Elektroda.pl
Elektroda.pl
X
Please add exception to AdBlock for elektroda.pl.
If you watch the ads, you support portal and users.

VW Lupo - Który element odpowiada za brak hamulców z tyłu?

marmaz 29 Nov 2012 15:25 9996 17
  • #1
    marmaz
    Level 10  
    Witam, mam VW lupo bez absu. Od jakiegoś czasu miałem brak hamulców w tylnych kołach. Tydzień temu wymieniałem hamulce z tyłu (nowe cylinderki, bębny, szczęki hamulcowe). Odpowietrzyłem wszystkie koła i hamulców z tyłu wciąż brak. Hamulec ręczny jest. Podejrzewam, że jest zatarty korektor siły hamowania, albo walnięta pompa hamulcowa. Jak zdiagnozować który element trzeba wymienić nie kupująć obu jednocześnie? Przy wymianie zauważyłem, że jak wcisne pedał hamulca to cylinderki chodzą, czyli jakieś tam ciśnienie płynu pcha bo kręcocę się koło (siłą rozpędu) zachamuje, lecz jestem w stanie pokręcić kołem rękoma, także hamulców brak... Może ktoś podpowie co robić? Zdemontować korektor siły hamowania i sprawdzić czy cięgno chodzi, czy może to jest raczej wina pompy hamulcowej?
  • #2
    vitorio
    Level 17  
    Cokolwiek zaczniesz wymieniać, to wyreguluj porządnie luz pomiędzy szczęką a bębnem hamulcowym. Bez tej operacji układ hamulcowy tyłu nie będzie prawidłowo hamował. Cylinderki mają mały skok a luz w stosunku do tego jest zbyt wielki. Po drugie gdyby samoregulacja była sprawna, to ograniczyłoby ten problem do minimum.
  • #3
    marmaz
    Level 10  
    vitorio wrote:
    Cokolwiek zaczniesz wymieniać, to wyreguluj porządnie luz pomiędzy szczęką a bębnem hamulcowym.


    Próbowałem "pomóc" samoregulatorowi, czyli ustawiłem kliny tak aby bębny ciasno wchodziły, ale hamulców dalej nie było.
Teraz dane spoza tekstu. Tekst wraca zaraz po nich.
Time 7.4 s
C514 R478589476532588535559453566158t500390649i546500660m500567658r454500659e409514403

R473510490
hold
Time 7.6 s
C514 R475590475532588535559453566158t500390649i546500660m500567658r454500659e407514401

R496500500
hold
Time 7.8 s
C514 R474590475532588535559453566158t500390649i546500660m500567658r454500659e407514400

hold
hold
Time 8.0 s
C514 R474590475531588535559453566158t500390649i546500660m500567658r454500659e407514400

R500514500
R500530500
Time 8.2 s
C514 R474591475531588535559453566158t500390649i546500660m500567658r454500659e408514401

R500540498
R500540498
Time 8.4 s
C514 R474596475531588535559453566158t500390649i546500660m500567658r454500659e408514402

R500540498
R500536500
Próbowałem ten luz testowo zniwelować na ręcznym, czyli podciągałęm tak aby lekko hamulec łapał i pedał hamulca zasadniczego stwardniał ale po rozpędzeniu auta i zahamowaniu hamował tylko przód. Dodam, że hamulców przed wymianą szczęk też nie maiłem, a te stare szczęki miały jeszcze stosunkowo dużo okładziny w poruwnaniu do tych nowych.
  • #4
    vitorio
    Level 17  
    Więc nic innego tylko korektor siły hamowania. Spróbuj pominąć korektor. Jak będzie wtedy bez korektora.
  • #5
    marmaz
    Level 10  
    Dobra, spróbuje z tym korektorem, ale to dopiero w sobote... narazie dzięki, zdam relacje jak poszło.
  • #6
    Przemo9826
    VIP Meritorious for electroda.pl
    marmaz wrote:
    po rozpędzeniu auta i zahamowaniu hamował tylko przód


    Czyli prawidłowo, tył nigdy nie będzie blokował.
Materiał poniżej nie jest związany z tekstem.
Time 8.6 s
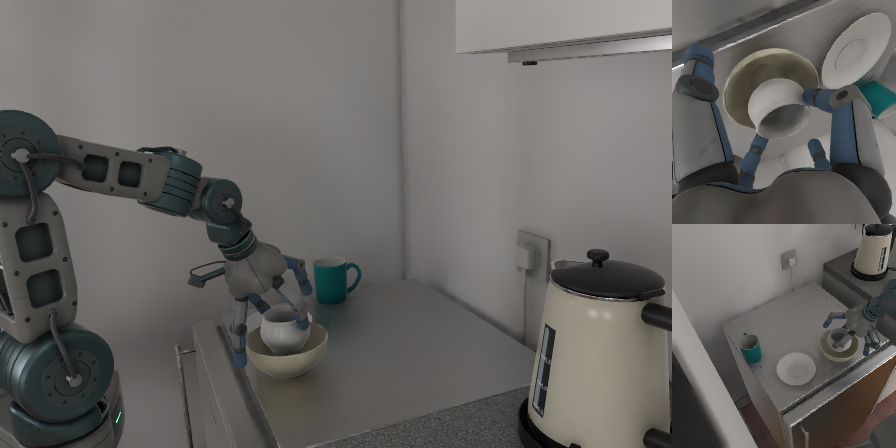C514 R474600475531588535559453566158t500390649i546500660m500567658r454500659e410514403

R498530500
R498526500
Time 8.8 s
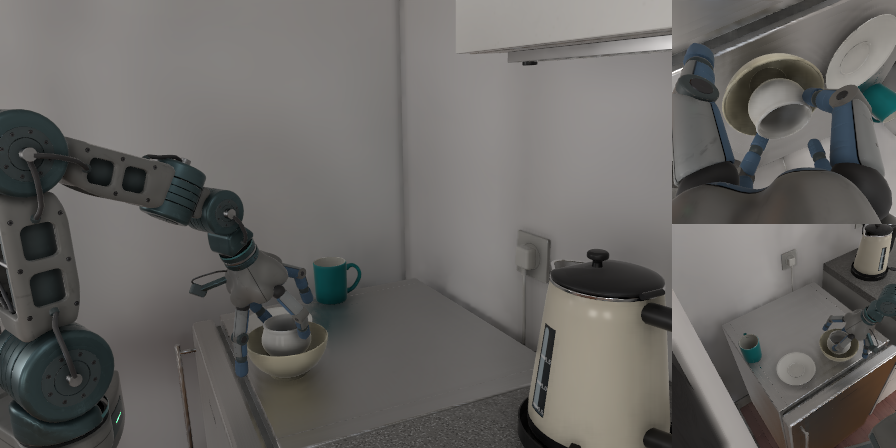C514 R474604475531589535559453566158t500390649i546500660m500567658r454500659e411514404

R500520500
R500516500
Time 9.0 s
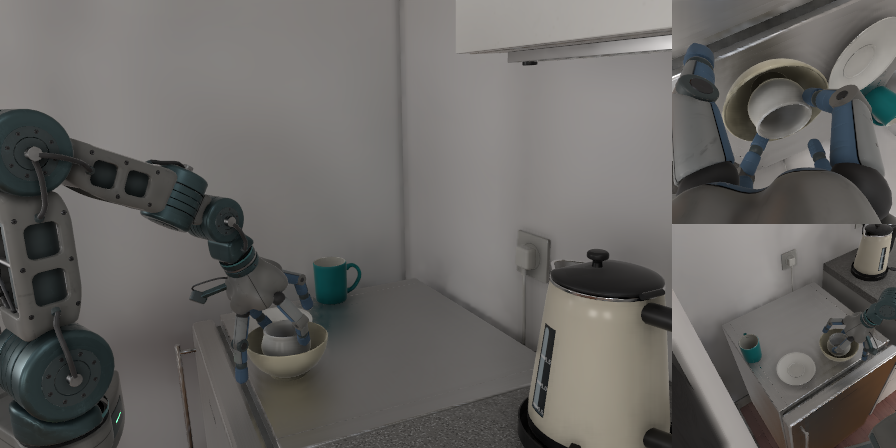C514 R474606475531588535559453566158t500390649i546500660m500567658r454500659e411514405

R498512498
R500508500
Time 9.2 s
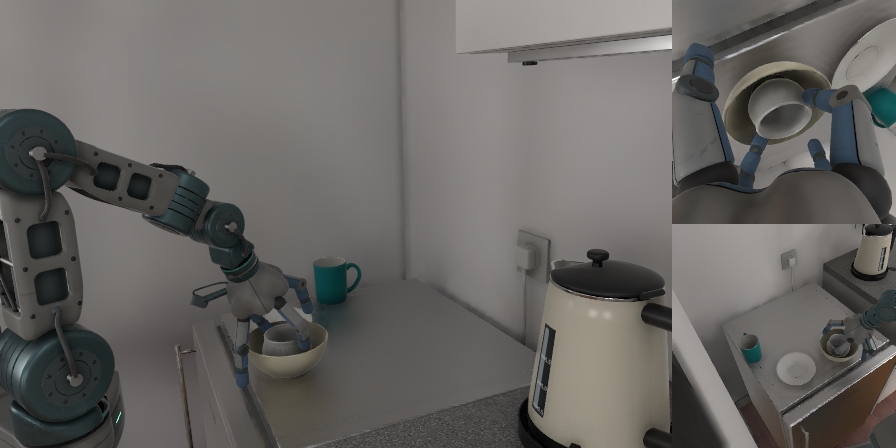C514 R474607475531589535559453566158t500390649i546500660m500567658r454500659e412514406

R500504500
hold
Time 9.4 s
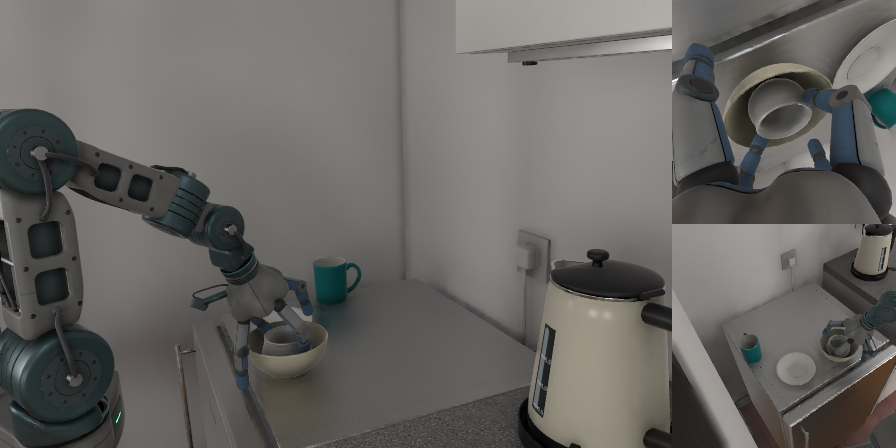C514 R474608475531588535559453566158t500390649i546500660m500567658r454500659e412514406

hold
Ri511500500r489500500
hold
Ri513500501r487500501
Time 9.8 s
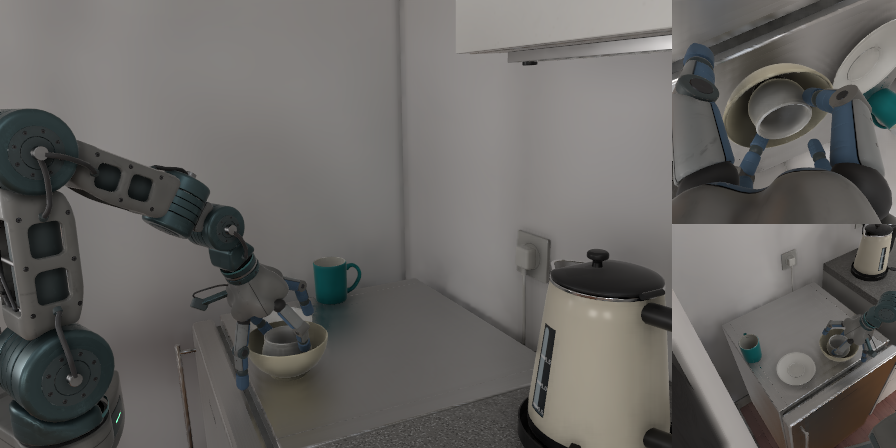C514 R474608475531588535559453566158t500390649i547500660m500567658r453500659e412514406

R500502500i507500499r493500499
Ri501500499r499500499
    Na skp podjedź i hamulce na rolkach sprawdź.
  • #7
    marmaz
    Level 10  
    Przemo9826 wrote:
    marmaz wrote:
    po rozpędzeniu auta i zahamowaniu hamował tylko przód


    Czyli prawidłowo, tył nigdy nie będzie blokował.
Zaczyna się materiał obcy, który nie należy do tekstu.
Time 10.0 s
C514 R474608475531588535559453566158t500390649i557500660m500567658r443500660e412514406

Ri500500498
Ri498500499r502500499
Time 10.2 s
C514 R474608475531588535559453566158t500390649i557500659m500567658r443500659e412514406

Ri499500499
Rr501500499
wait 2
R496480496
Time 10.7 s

    Na skp podjedź i hamulce na rolkach sprawdź.


    Tak, ale podczas jazdy czuć, że są słabe hamulce i naprawdę trzeba uważać.
    Jak miałem tylne koła w górze i wcisnięty pedał hamulca to z umiarkowaną siłą pokręciłem kołami rękoma. Chyba, że jak miałem uniesione auto to korektor otworzył zawór (poczuł odciążnie osi) i stąd mogłem pokręcić kołami? Tak czy siak hamowałem na takim równiutkim szutrze z różnymi prędkościami i tył ani razu nie zblkował kół w przeciwieństwie do przodu. Chyba jak dobrze się depnie to tył powinien jednak zblokować koła? Muszę to zrobić bo idzie zima :D
  • #8
    vitorio
    Level 17  
    Jeszcze jedno. Na pompie hamulcowej zablokuj oba wyjścia na tył pojazdu. Jeżeli w tym przypadku wzrośnie skuteczność hamowania przodu, masz więc problem w tyle. Ale na SKP nie zaszkodzi jechać, ponieważ sprawdzisz stan całego układu jezdnego i hamulcowego. Koszt niewielki, ale warty bezpieczeństwa.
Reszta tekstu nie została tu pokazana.